Introducing Traditional Handmade Okinawan Pottery Used at ESTINATE HOTEL NAHA
ESTINATE HOTEL NAHA uses pottery made by Tsuboya Pottery Ikutouen, which is renowned for its craftsmanship and long history. We visited the shops in the area and the workshop where they make the pottery used at our hotel to learn more about the process of making these exquisite products.
First, we visited the main shop on Yachimun-dori. The company has multiple shops located within walking distance.
Inside the spacious main store, you can find a variety of pottery in many different styles as well as Ryukyu glass. There are also beautifully handcrafted shisa on sale. The pottery used at our hotel can be found here.
After visiting the main store, we headed to Etha, a quaint cafe featuring Ikutouen’s handcrafted tableware. It’s a great spot for an afternoon tea in between strolling around Yachimun-dori.
Then we headed to nan*ne, a cafe and shop selling handcrafted goods from around Japan.
After seeing where the products end up on sale, we headed to the beginning of the pottery-making process by visiting Ikutouen’s workshop, where we spoke to craftsmen about how they make their products.
Pottery Making Process
The process of making pottery follows a few simple steps:
1. Decide which clay to use
The process of making the pottery depends on what type of clay is used, since red clay is courser and is often used for hand-building pottery and sculptural work while white clay is smoother and is more suited for high-quality ceramic art and delicate figurines.

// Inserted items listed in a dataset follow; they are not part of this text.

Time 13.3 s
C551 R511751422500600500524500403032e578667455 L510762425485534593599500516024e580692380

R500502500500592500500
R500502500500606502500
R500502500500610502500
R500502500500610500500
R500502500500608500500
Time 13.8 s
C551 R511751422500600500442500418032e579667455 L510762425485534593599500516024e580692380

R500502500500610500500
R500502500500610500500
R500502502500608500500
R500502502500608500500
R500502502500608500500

They are also fired at different temperatures, since red clay is fired at lower temperatures ranging from 1800 to 2100 degrees while white clay is fired at higher temperatures exceeding 2300 degrees. Tsuboya Ikutouen has multiple kilns that operate at different temperatures.
2. Mold it on the wheel (5-15 min. depending on the product)

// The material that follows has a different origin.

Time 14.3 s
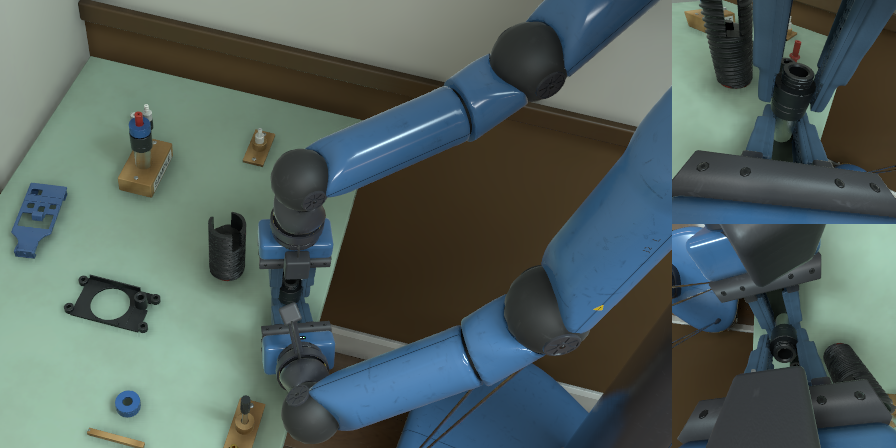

Once the type of clay is selected, then the pottery is molded on the wheel, a process that takes 5 to 15 minutes depending on what kind of tableware is being made.
Before it is fired in the kiln it looks much larger than the final product.
3. Add decorations
Okinawan pottery is known for its distinctive decoration styles and artists at Tsuboya Ikutouen use a variety of methods to embellish their pieces. Their pottery’s colorful glazes feature intricate patterns, often featuring motifs inspired by nature, such as waves, flowers, and fish. These patterns are meticulously painted by hand, requiring precision and creativity.
4. Fire it in the kiln
Firing is a crucial step in pottery-making. The pottery is placed in a kiln and the firing process is carefully controlled to achieve the desired finish. In Okinawan pottery, two types of firing are common: “yakishime,” which is a high-temperature unglazed firing, and “yohen,” which involves glazing and re-firing at lower temperatures. Each firing method imparts unique characteristics to the pottery.
5. Glaze it if necessary
For pieces that require glazing, artisans apply a glaze made from local materials to enhance the pottery’s beauty and durability. The glaze can be clear or colored and it is carefully applied to achieve the desired effect.
6. Fire it in the kiln again
Depending on the oxygen flow of the kiln, the color of the pottery changes. The product is fired in the kiln until the desired color is achieved.
7. Fix the parts that are cracked or go over it with white clay
White clay is more rare and expensive and is used to add finishing touches. The pieces are polished to a smooth, glossy finish. This meticulous attention to detail ensures that each piece is of the highest quality.
Tsuboya Ikutouen Pottery is dedicated to preserving the traditions of Okinawan pottery-making. They often host workshops and demonstrations, allowing visitors to experience the art form firsthand and learn about the cultural significance of this craft. You can make your own shisa at their dojo, which is about a 5-minute walk from the main Tsuboya Pottery Kiln Ikutouen.
In the end, the process of making pottery at Tsuboya Ikutouen Pottery is a labor-intensive and artistic endeavor that involves a deep connection to Okinawan culture and tradition. By visiting their shops or participating in their workshops, you can learn about the care and tradition that goes into creating these cherished cultural products. We hope you can spot their products featured at our hotel!